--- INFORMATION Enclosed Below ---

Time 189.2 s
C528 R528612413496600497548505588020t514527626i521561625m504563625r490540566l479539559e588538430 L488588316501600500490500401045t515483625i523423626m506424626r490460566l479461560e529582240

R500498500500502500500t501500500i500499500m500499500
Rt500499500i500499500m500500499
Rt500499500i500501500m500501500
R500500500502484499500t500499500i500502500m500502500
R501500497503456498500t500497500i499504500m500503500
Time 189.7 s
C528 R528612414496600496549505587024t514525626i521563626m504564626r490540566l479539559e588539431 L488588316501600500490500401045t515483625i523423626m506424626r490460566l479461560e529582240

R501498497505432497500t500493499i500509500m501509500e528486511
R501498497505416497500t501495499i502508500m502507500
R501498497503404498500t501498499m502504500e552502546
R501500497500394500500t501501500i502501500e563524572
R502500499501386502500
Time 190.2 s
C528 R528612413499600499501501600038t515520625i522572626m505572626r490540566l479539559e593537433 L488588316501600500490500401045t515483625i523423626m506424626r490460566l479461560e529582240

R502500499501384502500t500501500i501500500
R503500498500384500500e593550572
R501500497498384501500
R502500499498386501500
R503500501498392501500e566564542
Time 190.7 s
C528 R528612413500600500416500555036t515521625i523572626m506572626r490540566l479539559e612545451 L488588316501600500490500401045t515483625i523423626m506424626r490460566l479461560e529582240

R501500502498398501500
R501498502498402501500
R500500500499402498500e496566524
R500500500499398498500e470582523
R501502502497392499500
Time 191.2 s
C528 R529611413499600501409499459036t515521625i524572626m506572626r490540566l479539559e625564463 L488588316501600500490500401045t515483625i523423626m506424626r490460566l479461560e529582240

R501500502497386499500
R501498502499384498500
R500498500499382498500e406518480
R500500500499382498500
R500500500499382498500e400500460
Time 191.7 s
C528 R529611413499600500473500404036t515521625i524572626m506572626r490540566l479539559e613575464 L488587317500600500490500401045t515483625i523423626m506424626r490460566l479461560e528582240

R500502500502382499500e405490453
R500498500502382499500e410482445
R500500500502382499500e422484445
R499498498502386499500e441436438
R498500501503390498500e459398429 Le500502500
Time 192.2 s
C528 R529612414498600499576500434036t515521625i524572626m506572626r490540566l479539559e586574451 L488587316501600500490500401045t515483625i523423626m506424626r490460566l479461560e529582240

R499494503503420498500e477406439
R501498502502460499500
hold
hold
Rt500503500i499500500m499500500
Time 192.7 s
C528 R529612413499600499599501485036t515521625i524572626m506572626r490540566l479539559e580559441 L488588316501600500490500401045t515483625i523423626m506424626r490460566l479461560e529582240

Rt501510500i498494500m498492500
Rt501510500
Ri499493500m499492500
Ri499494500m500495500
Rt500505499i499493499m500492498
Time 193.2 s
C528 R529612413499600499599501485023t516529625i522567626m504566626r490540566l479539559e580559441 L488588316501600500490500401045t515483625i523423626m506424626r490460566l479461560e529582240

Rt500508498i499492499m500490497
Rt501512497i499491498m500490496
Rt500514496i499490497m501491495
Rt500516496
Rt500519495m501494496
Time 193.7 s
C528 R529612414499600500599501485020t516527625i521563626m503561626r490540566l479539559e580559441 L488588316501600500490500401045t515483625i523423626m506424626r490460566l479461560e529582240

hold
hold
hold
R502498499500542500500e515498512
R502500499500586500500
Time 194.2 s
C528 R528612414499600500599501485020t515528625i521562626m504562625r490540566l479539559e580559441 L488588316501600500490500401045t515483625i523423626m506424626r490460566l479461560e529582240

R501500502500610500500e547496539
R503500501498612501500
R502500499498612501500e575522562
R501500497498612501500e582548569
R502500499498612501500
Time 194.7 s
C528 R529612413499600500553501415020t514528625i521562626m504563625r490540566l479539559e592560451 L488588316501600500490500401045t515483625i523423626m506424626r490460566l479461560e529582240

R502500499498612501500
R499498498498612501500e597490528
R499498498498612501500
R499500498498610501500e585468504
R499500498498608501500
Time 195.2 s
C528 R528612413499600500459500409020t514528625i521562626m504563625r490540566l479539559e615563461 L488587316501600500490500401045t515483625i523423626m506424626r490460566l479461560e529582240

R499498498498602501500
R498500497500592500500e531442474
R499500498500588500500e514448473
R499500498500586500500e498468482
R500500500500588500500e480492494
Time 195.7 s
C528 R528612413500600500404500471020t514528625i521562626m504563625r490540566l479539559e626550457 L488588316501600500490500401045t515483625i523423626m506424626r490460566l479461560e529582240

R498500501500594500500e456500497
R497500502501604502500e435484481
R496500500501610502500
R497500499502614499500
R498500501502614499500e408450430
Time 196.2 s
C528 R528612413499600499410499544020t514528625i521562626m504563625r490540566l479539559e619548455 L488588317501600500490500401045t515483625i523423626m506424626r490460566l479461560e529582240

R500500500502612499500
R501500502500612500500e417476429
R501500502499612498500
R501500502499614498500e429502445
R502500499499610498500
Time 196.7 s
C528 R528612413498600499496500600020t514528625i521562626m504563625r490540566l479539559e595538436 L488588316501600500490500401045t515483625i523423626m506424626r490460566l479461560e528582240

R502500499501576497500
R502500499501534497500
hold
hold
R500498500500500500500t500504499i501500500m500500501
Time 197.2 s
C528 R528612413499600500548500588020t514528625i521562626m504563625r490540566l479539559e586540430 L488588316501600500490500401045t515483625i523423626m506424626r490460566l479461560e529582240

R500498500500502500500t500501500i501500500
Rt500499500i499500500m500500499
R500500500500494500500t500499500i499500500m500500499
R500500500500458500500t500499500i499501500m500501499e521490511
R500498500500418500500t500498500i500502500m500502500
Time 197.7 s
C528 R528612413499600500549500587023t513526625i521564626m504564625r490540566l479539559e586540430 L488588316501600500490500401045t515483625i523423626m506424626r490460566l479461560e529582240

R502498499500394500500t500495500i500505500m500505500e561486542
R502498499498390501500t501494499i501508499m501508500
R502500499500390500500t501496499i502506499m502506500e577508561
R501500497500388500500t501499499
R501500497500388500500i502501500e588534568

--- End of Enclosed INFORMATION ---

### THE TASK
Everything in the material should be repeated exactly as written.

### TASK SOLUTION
Time 189.2 s
C528 R528612413496600497548505588020t514527626i521561625m504563625r490540566l479539559e588538430 L488588316501600500490500401045t515483625i523423626m506424626r490460566l479461560e529582240

R500498500500502500500t501500500i500499500m500499500
Rt500499500i500499500m500500499
Rt500499500i500501500m500501500
R500500500502484499500t500499500i500502500m500502500
R501500497503456498500t500497500i499504500m500503500
Time 189.7 s
C528 R528612414496600496549505587024t514525626i521563626m504564626r490540566l479539559e588539431 L488588316501600500490500401045t515483625i523423626m506424626r490460566l479461560e529582240

R501498497505432497500t500493499i500509500m501509500e528486511
R501498497505416497500t501495499i502508500m502507500
R501498497503404498500t501498499m502504500e552502546
R501500497500394500500t501501500i502501500e563524572
R502500499501386502500
Time 190.2 s
C528 R528612413499600499501501600038t515520625i522572626m505572626r490540566l479539559e593537433 L488588316501600500490500401045t515483625i523423626m506424626r490460566l479461560e529582240

R502500499501384502500t500501500i501500500
R503500498500384500500e593550572
R501500497498384501500
R502500499498386501500
R503500501498392501500e566564542
Time 190.7 s
C528 R528612413500600500416500555036t515521625i523572626m506572626r490540566l479539559e612545451 L488588316501600500490500401045t515483625i523423626m506424626r490460566l479461560e529582240

R501500502498398501500
R501498502498402501500
R500500500499402498500e496566524
R500500500499398498500e470582523
R501502502497392499500
Time 191.2 s
C528 R529611413499600501409499459036t515521625i524572626m506572626r490540566l479539559e625564463 L488588316501600500490500401045t515483625i523423626m506424626r490460566l479461560e529582240

R501500502497386499500
R501498502499384498500
R500498500499382498500e406518480
R500500500499382498500
R500500500499382498500e400500460
Time 191.7 s
C528 R529611413499600500473500404036t515521625i524572626m506572626r490540566l479539559e613575464 L488587317500600500490500401045t515483625i523423626m506424626r490460566l479461560e528582240

R500502500502382499500e405490453
R500498500502382499500e410482445
R500500500502382499500e422484445
R499498498502386499500e441436438
R498500501503390498500e459398429 Le500502500
Time 192.2 s
C528 R529612414498600499576500434036t515521625i524572626m506572626r490540566l479539559e586574451 L488587316501600500490500401045t515483625i523423626m506424626r490460566l479461560e529582240

R499494503503420498500e477406439
R501498502502460499500
hold
hold
Rt500503500i499500500m499500500
Time 192.7 s
C528 R529612413499600499599501485036t515521625i524572626m506572626r490540566l479539559e580559441 L488588316501600500490500401045t515483625i523423626m506424626r490460566l479461560e529582240

Rt501510500i498494500m498492500
Rt501510500
Ri499493500m499492500
Ri499494500m500495500
Rt500505499i499493499m500492498
Time 193.2 s
C528 R529612413499600499599501485023t516529625i522567626m504566626r490540566l479539559e580559441 L488588316501600500490500401045t515483625i523423626m506424626r490460566l479461560e529582240

Rt500508498i499492499m500490497
Rt501512497i499491498m500490496
Rt500514496i499490497m501491495
Rt500516496
Rt500519495m501494496
Time 193.7 s
C528 R529612414499600500599501485020t516527625i521563626m503561626r490540566l479539559e580559441 L488588316501600500490500401045t515483625i523423626m506424626r490460566l479461560e529582240

hold
hold
hold
R502498499500542500500e515498512
R502500499500586500500
Time 194.2 s
C528 R528612414499600500599501485020t515528625i521562626m504562625r490540566l479539559e580559441 L488588316501600500490500401045t515483625i523423626m506424626r490460566l479461560e529582240

R501500502500610500500e547496539
R503500501498612501500
R502500499498612501500e575522562
R501500497498612501500e582548569
R502500499498612501500
Time 194.7 s
C528 R529612413499600500553501415020t514528625i521562626m504563625r490540566l479539559e592560451 L488588316501600500490500401045t515483625i523423626m506424626r490460566l479461560e529582240

R502500499498612501500
R499498498498612501500e597490528
R499498498498612501500
R499500498498610501500e585468504
R499500498498608501500
Time 195.2 s
C528 R528612413499600500459500409020t514528625i521562626m504563625r490540566l479539559e615563461 L488587316501600500490500401045t515483625i523423626m506424626r490460566l479461560e529582240

R499498498498602501500
R498500497500592500500e531442474
R499500498500588500500e514448473
R499500498500586500500e498468482
R500500500500588500500e480492494
Time 195.7 s
C528 R528612413500600500404500471020t514528625i521562626m504563625r490540566l479539559e626550457 L488588316501600500490500401045t515483625i523423626m506424626r490460566l479461560e529582240

R498500501500594500500e456500497
R497500502501604502500e435484481
R496500500501610502500
R497500499502614499500
R498500501502614499500e408450430
Time 196.2 s
C528 R528612413499600499410499544020t514528625i521562626m504563625r490540566l479539559e619548455 L488588317501600500490500401045t515483625i523423626m506424626r490460566l479461560e529582240

R500500500502612499500
R501500502500612500500e417476429
R501500502499612498500
R501500502499614498500e429502445
R502500499499610498500
Time 196.7 s
C528 R528612413498600499496500600020t514528625i521562626m504563625r490540566l479539559e595538436 L488588316501600500490500401045t515483625i523423626m506424626r490460566l479461560e528582240

R502500499501576497500
R502500499501534497500
hold
hold
R500498500500500500500t500504499i501500500m500500501
Time 197.2 s
C528 R528612413499600500548500588020t514528625i521562626m504563625r490540566l479539559e586540430 L488588316501600500490500401045t515483625i523423626m506424626r490460566l479461560e529582240

R500498500500502500500t500501500i501500500
Rt500499500i499500500m500500499
R500500500500494500500t500499500i499500500m500500499
R500500500500458500500t500499500i499501500m500501499e521490511
R500498500500418500500t500498500i500502500m500502500
Time 197.7 s
C528 R528612413499600500549500587023t513526625i521564626m504564625r490540566l479539559e586540430 L488588316501600500490500401045t515483625i523423626m506424626r490460566l479461560e529582240

R502498499500394500500t500495500i500505500m500505500e561486542
R502498499498390501500t501494499i501508499m501508500
R502500499500390500500t501496499i502506499m502506500e577508561
R501500497500388500500t501499499
R501500497500388500500i502501500e588534568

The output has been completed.